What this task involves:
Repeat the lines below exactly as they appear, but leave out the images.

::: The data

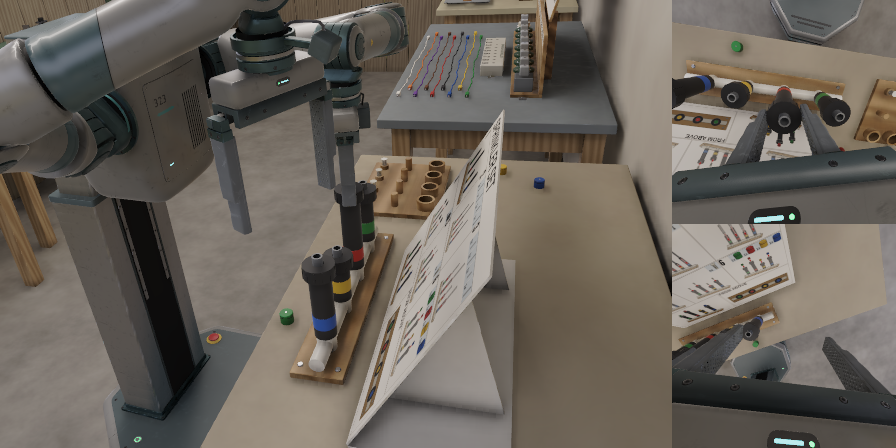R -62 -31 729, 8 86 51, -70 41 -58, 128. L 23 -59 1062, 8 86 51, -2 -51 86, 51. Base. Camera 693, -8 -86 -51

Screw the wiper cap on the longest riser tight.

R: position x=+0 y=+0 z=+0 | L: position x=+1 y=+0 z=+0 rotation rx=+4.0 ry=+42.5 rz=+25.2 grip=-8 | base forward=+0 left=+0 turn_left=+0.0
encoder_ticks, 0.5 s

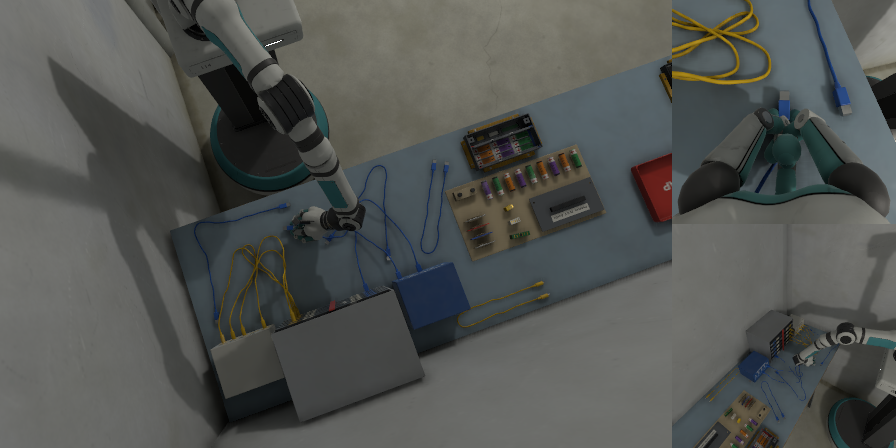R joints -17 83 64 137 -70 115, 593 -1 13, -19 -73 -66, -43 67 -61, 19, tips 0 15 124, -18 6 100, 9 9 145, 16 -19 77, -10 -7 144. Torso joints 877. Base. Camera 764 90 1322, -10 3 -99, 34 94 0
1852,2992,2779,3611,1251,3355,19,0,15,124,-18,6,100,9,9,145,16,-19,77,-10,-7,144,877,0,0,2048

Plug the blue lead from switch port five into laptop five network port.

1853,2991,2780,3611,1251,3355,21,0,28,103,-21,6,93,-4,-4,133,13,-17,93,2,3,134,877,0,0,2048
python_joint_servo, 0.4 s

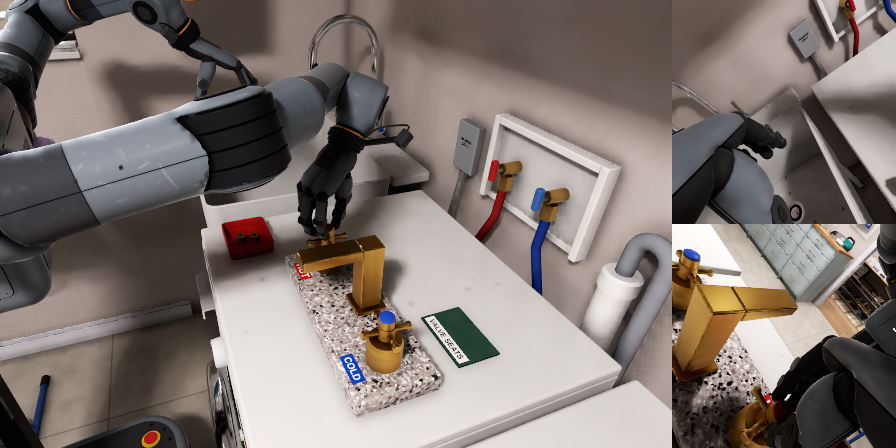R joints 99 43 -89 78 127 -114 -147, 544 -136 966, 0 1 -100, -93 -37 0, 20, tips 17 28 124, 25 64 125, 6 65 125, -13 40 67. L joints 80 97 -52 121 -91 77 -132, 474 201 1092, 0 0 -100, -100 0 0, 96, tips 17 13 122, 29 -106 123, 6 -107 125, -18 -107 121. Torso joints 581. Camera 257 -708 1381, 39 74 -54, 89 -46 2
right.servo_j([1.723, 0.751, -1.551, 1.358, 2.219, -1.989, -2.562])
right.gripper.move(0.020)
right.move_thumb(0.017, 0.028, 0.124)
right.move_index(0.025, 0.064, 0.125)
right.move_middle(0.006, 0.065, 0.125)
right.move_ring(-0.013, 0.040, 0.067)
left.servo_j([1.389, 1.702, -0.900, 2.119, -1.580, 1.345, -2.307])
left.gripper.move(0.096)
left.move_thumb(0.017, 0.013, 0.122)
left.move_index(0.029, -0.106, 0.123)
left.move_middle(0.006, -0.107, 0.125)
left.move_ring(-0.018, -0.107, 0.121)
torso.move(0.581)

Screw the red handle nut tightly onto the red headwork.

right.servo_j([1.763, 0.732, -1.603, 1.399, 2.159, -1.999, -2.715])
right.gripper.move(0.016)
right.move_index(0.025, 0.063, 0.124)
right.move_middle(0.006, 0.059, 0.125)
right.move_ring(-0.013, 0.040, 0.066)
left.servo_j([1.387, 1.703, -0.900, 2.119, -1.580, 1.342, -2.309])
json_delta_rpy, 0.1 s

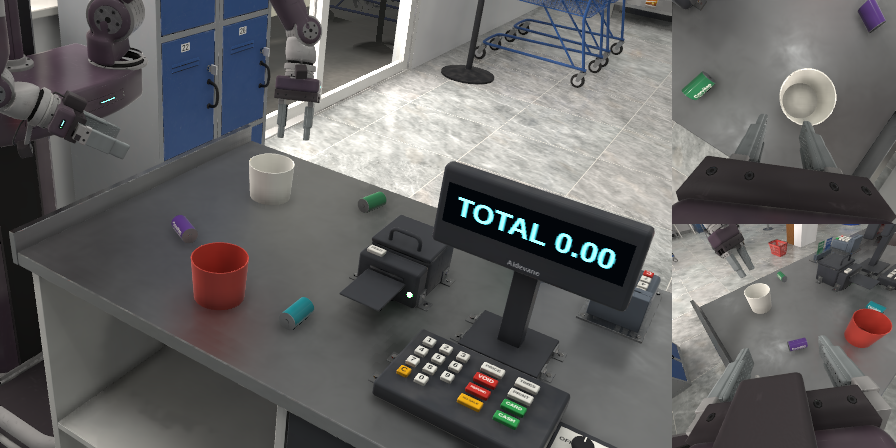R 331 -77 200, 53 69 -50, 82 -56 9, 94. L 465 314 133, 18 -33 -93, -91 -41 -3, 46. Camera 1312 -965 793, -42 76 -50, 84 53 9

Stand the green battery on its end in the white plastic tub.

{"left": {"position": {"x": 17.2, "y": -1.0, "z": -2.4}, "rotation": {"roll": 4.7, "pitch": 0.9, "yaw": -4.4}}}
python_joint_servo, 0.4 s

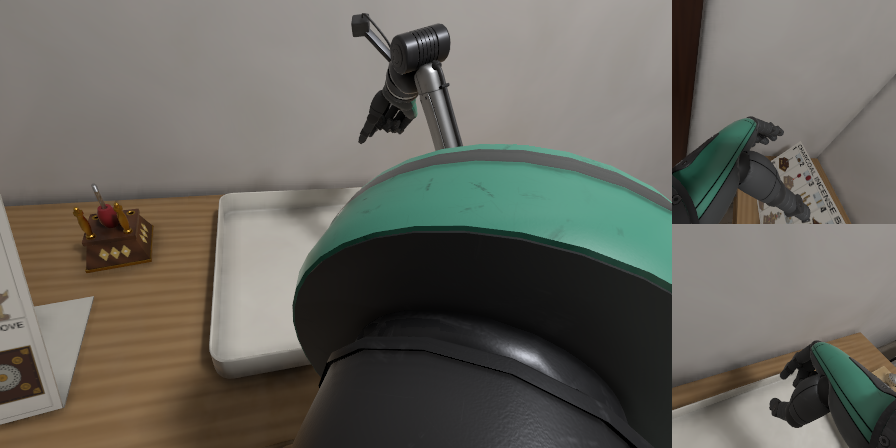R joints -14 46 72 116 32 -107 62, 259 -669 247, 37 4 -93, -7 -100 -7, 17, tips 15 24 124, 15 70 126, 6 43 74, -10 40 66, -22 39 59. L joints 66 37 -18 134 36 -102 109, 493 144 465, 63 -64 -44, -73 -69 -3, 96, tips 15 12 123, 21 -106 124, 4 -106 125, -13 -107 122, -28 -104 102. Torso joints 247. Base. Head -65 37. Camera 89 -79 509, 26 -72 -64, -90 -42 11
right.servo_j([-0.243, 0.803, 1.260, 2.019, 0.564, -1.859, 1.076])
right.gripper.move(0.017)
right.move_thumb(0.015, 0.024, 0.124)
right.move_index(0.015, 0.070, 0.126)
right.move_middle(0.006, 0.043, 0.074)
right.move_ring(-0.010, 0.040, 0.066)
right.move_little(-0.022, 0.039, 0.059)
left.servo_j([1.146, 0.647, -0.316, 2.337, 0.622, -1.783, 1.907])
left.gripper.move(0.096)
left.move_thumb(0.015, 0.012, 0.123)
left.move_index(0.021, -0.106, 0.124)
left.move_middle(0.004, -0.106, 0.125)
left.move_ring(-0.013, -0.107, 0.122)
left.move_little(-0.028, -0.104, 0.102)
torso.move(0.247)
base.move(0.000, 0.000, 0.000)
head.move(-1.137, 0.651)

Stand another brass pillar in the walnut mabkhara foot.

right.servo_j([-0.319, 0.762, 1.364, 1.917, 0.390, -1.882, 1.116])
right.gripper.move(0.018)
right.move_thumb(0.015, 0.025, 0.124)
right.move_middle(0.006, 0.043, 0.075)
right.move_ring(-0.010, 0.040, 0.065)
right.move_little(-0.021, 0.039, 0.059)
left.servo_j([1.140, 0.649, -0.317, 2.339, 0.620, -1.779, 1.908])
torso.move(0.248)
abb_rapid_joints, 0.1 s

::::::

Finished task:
R -62 -31 729, 8 86 51, -70 41 -58, 128. L 23 -59 1062, 8 86 51, -2 -51 86, 51. Base. Camera 693, -8 -86 -51

Screw the wiper cap on the longest riser tight.

R: position x=+0 y=+0 z=+0 | L: position x=+1 y=+0 z=+0 rotation rx=+4.0 ry=+42.5 rz=+25.2 grip=-8 | base forward=+0 left=+0 turn_left=+0.0
encoder_ticks, 0.5 s

R joints -17 83 64 137 -70 115, 593 -1 13, -19 -73 -66, -43 67 -61, 19, tips 0 15 124, -18 6 100, 9 9 145, 16 -19 77, -10 -7 144. Torso joints 877. Base. Camera 764 90 1322, -10 3 -99, 34 94 0
1852,2992,2779,3611,1251,3355,19,0,15,124,-18,6,100,9,9,145,16,-19,77,-10,-7,144,877,0,0,2048

Plug the blue lead from switch port five into laptop five network port.

1853,2991,2780,3611,1251,3355,21,0,28,103,-21,6,93,-4,-4,133,13,-17,93,2,3,134,877,0,0,2048
python_joint_servo, 0.4 s

R joints 99 43 -89 78 127 -114 -147, 544 -136 966, 0 1 -100, -93 -37 0, 20, tips 17 28 124, 25 64 125, 6 65 125, -13 40 67. L joints 80 97 -52 121 -91 77 -132, 474 201 1092, 0 0 -100, -100 0 0, 96, tips 17 13 122, 29 -106 123, 6 -107 125, -18 -107 121. Torso joints 581. Camera 257 -708 1381, 39 74 -54, 89 -46 2
right.servo_j([1.723, 0.751, -1.551, 1.358, 2.219, -1.989, -2.562])
right.gripper.move(0.020)
right.move_thumb(0.017, 0.028, 0.124)
right.move_index(0.025, 0.064, 0.125)
right.move_middle(0.006, 0.065, 0.125)
right.move_ring(-0.013, 0.040, 0.067)
left.servo_j([1.389, 1.702, -0.900, 2.119, -1.580, 1.345, -2.307])
left.gripper.move(0.096)
left.move_thumb(0.017, 0.013, 0.122)
left.move_index(0.029, -0.106, 0.123)
left.move_middle(0.006, -0.107, 0.125)
left.move_ring(-0.018, -0.107, 0.121)
torso.move(0.581)

Screw the red handle nut tightly onto the red headwork.

right.servo_j([1.763, 0.732, -1.603, 1.399, 2.159, -1.999, -2.715])
right.gripper.move(0.016)
right.move_index(0.025, 0.063, 0.124)
right.move_middle(0.006, 0.059, 0.125)
right.move_ring(-0.013, 0.040, 0.066)
left.servo_j([1.387, 1.703, -0.900, 2.119, -1.580, 1.342, -2.309])
json_delta_rpy, 0.1 s

R 331 -77 200, 53 69 -50, 82 -56 9, 94. L 465 314 133, 18 -33 -93, -91 -41 -3, 46. Camera 1312 -965 793, -42 76 -50, 84 53 9

Stand the green battery on its end in the white plastic tub.

{"left": {"position": {"x": 17.2, "y": -1.0, "z": -2.4}, "rotation": {"roll": 4.7, "pitch": 0.9, "yaw": -4.4}}}
python_joint_servo, 0.4 s

R joints -14 46 72 116 32 -107 62, 259 -669 247, 37 4 -93, -7 -100 -7, 17, tips 15 24 124, 15 70 126, 6 43 74, -10 40 66, -22 39 59. L joints 66 37 -18 134 36 -102 109, 493 144 465, 63 -64 -44, -73 -69 -3, 96, tips 15 12 123, 21 -106 124, 4 -106 125, -13 -107 122, -28 -104 102. Torso joints 247. Base. Head -65 37. Camera 89 -79 509, 26 -72 -64, -90 -42 11
right.servo_j([-0.243, 0.803, 1.260, 2.019, 0.564, -1.859, 1.076])
right.gripper.move(0.017)
right.move_thumb(0.015, 0.024, 0.124)
right.move_index(0.015, 0.070, 0.126)
right.move_middle(0.006, 0.043, 0.074)
right.move_ring(-0.010, 0.040, 0.066)
right.move_little(-0.022, 0.039, 0.059)
left.servo_j([1.146, 0.647, -0.316, 2.337, 0.622, -1.783, 1.907])
left.gripper.move(0.096)
left.move_thumb(0.015, 0.012, 0.123)
left.move_index(0.021, -0.106, 0.124)
left.move_middle(0.004, -0.106, 0.125)
left.move_ring(-0.013, -0.107, 0.122)
left.move_little(-0.028, -0.104, 0.102)
torso.move(0.247)
base.move(0.000, 0.000, 0.000)
head.move(-1.137, 0.651)

Stand another brass pillar in the walnut mabkhara foot.

right.servo_j([-0.319, 0.762, 1.364, 1.917, 0.390, -1.882, 1.116])
right.gripper.move(0.018)
right.move_thumb(0.015, 0.025, 0.124)
right.move_middle(0.006, 0.043, 0.075)
right.move_ring(-0.010, 0.040, 0.065)
right.move_little(-0.021, 0.039, 0.059)
left.servo_j([1.140, 0.649, -0.317, 2.339, 0.620, -1.779, 1.908])
torso.move(0.248)
abb_rapid_joints, 0.1 s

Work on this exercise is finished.